“I have no desire to suffer twice, in reality and then in retrospect.”
― Sophocles
However, hindsight indeed is a wonderful thing.
I was perhaps one of the very few traders to have not joined the bandwagon of S&P500 all time high bulls at 4600 earlier in the year. I laid out reasons for my hesitation as below:
It was widely believed that the inflation will come down to 3% this year and the FED funds rate will be closer to 3% by December this year. I refuted both of these claims and my contention was that the inflation is far from bottoming and therefore, this FED will keep rates higher for longer. The FED tends to be a student of the history and when you look at history of last 100 years, the inflation genie, once it is out of the bottle, comes and goes in waves and it can take some time to quell it.
My prediction called for a resurgence in oil prices at 66 dollars, which I speculated will support higher inflation rates. This on top of dwindling consumer savings, increasing credit card debt AND an ever tightening FED balance sheet were all cited as my reasons to not join the merry bandwagon of S&P500 to 6000 back in the year.
Yet here we are now, about 500 points shaved off from those highs. Based on the close today, we are now barely 500 points from some of the lower targets called by me where I will begin to be a longer term bull.
The intraday moves themselves have been choppy now. There are 0DTE option selling ETFs out there which promise hefty yields now. These are one of the reasons the moves are so choppy now. But I think this is just a fad that will fade too, and once a couple of these shops get bagged (due to a volatility event), we should see clean moves, both up and down. Orderflow is a direction agnostic methodology so it is ok with both up and down moves, as long as there is a move. Like, share and subscribe for more content.
My levels for next week
I want to reiterate that the daily plans and the chats are geared more towards the daily time frames. These weekly plans are 1-2 weeks out, may be slightly longer, unless where mentioned.

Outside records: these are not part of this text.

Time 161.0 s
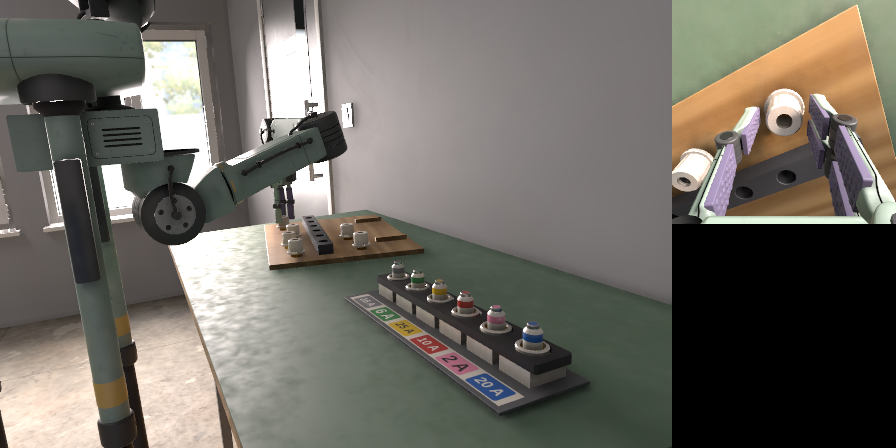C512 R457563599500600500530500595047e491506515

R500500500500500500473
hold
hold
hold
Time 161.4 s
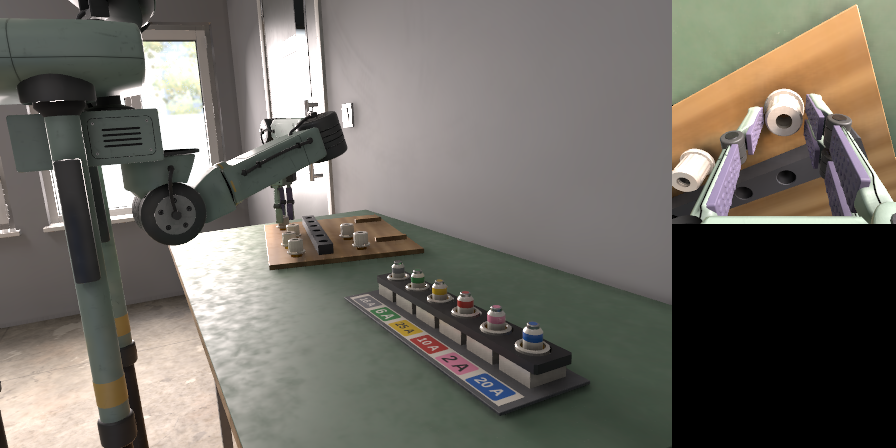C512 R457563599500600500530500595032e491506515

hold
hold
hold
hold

Any thing longer than that, I always call out the context with the longer time frame label on this publication. Now, I have been an S&P500 bear from 4800s, back in the early 2022. My longer term support targets on the SPX index are 3400-3600 area. Even earlier in the year, a lot of folks assumed the FED will step in to save the equity bulls. In my personal view, the FED does not care about the stocks. They do care about the bond market, however, unless we reach a breaking point where the US treasury markets freeze and stop functioning, the FED really is in no mood to save the Emini bulls. This is why I will not be surprised if we see 3400 again, and may be an impulse can overshoot that by a couple hundred points too. If. you think about my long term prediction, nothing really has suggested that they will not work out. Even this year, we were not able to take out the previous contract highs, despite given a tremendous opportunity for the bulls.
However, on the shorter time frames, the moves can be quite choppy. This is where perhaps the most value from this publication comes in - in form of intraday and weekly support and resistance zones.
Now from last week’s plan, the weekly levels were at 4300 and 4200.
As expected, 4300 proved resistance and 4200 proved support, until that level was broken mid week, and that support then became resistance.
I visualize market as a constant auction and one of the key concepts to understand is that support does become resistance AND resistance can often become support. In this context, this 4200 level is quite important this week. We last traded 4130 on Friday for the December Emini contract.